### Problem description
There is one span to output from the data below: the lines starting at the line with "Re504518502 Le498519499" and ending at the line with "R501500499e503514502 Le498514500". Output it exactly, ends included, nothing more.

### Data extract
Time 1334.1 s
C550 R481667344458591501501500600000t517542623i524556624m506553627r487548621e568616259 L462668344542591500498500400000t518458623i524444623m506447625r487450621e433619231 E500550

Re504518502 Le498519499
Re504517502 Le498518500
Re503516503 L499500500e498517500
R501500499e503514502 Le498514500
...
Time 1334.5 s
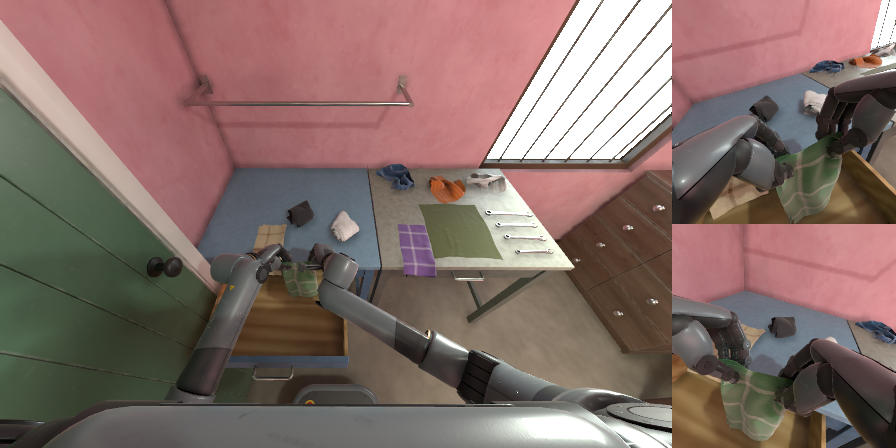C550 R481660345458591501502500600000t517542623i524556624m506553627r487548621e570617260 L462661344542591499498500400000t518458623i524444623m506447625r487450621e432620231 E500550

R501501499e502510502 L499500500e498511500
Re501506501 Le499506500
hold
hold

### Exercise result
Re504518502 Le498519499
Re504517502 Le498518500
Re503516503 L499500500e498517500
R501500499e503514502 Le498514500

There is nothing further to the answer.